Prescription diversion and drug abuse

Would allowing patients to grow and use their own marijuana increase the supply of pot to the illicit market?

Eugene Volokh questions an argument of Justice Thomas, dissenting in Ashcroft v. Raich, that allowing patients to grow their own pot would not lead to substantial leakage into the illicit market. Justice Thomas cites amphatamines and morphine as examples; Eugene says “I had thought that prescription narcotics often do make their way into the illegal markets… the availability of prescriptions has undermined the broad prohibitory goals of the Act.”

The answer is: It depends, both on the rigor of controls on prescription drugs and on the availability of non-pharmaceutical supplies of the drug in question or substitutes for it.

Dexamphtamine used to leak massively from the prescription market into the illicit market; in 1970, three times as much amphetamine was legally produced and sold by pharmaceutical companies as was prescribed that year by physicians.
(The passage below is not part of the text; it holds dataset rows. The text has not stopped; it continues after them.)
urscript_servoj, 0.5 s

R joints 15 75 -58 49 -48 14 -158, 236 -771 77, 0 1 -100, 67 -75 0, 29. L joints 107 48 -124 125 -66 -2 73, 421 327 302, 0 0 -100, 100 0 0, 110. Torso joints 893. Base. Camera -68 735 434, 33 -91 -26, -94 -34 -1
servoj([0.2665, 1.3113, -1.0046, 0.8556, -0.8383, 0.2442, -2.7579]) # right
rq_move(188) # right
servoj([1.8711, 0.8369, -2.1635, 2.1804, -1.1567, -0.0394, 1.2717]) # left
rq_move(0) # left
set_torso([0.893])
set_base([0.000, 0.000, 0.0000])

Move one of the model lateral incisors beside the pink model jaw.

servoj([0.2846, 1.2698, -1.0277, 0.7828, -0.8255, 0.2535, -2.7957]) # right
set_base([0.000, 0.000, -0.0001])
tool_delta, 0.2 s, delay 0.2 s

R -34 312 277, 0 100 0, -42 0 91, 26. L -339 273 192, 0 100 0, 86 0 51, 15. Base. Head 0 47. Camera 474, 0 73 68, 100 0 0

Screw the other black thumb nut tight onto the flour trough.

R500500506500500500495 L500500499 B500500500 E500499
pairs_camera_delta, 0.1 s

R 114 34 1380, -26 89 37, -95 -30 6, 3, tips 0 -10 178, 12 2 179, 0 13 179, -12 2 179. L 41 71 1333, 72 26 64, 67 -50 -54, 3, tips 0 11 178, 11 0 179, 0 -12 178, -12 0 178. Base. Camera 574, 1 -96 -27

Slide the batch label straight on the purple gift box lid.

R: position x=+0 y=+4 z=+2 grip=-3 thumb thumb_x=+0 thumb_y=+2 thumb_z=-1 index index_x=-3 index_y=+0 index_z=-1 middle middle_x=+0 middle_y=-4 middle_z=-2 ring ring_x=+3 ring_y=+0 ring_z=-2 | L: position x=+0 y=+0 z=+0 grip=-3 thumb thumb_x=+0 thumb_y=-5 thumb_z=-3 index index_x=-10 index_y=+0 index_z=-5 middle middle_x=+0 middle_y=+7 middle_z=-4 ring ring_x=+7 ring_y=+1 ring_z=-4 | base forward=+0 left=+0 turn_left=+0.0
Moving amphetamine to Schedule II, and the imposition of triplicate prescriptions and other measures to control retail-level diversion by some states, largely dried up that market. (Those controls also, of course, led to the development of a huge market for illicitly-produced methamphetamine; it’s quite possible, though not certain, that the net result of tightening controls on the diversion of prescription amphetamine was to create a larger drug abuse problem than would otherwise have existed.)

Morphine doesn’t leak much because there’s not much illicit demand for it, but hydromophone (dilaudid) and miperidine (Demerol) are much sought-after as heroin substitutes.

The semi-synthetic opioids hydrocodone (Vicodin) and oxycodone (Percodan, Oxycontin)have thriving diversion markets. The diverted opioids have created opiate-abuse problems in places the strictly illicit heroin markets don’t reach, so it’s certainly fair to say that diversion in that case has been the source of a significant amount of drug abuse that otherwise wouldn’t be happening. The same is true of the benzodiazepine “minor tranquilizers” (anxiolyitics) such as Valium and Xanax.

The harder a drug is to make in an illicit lab, the greater the possible contribution to drug abuse of making it licitly available. Methamphetamine is easy to cook from easily-available precursors; heroin is moderately easy to make, but only if you have a supply of opium; oxycodone simply isn’t a backyard chemical.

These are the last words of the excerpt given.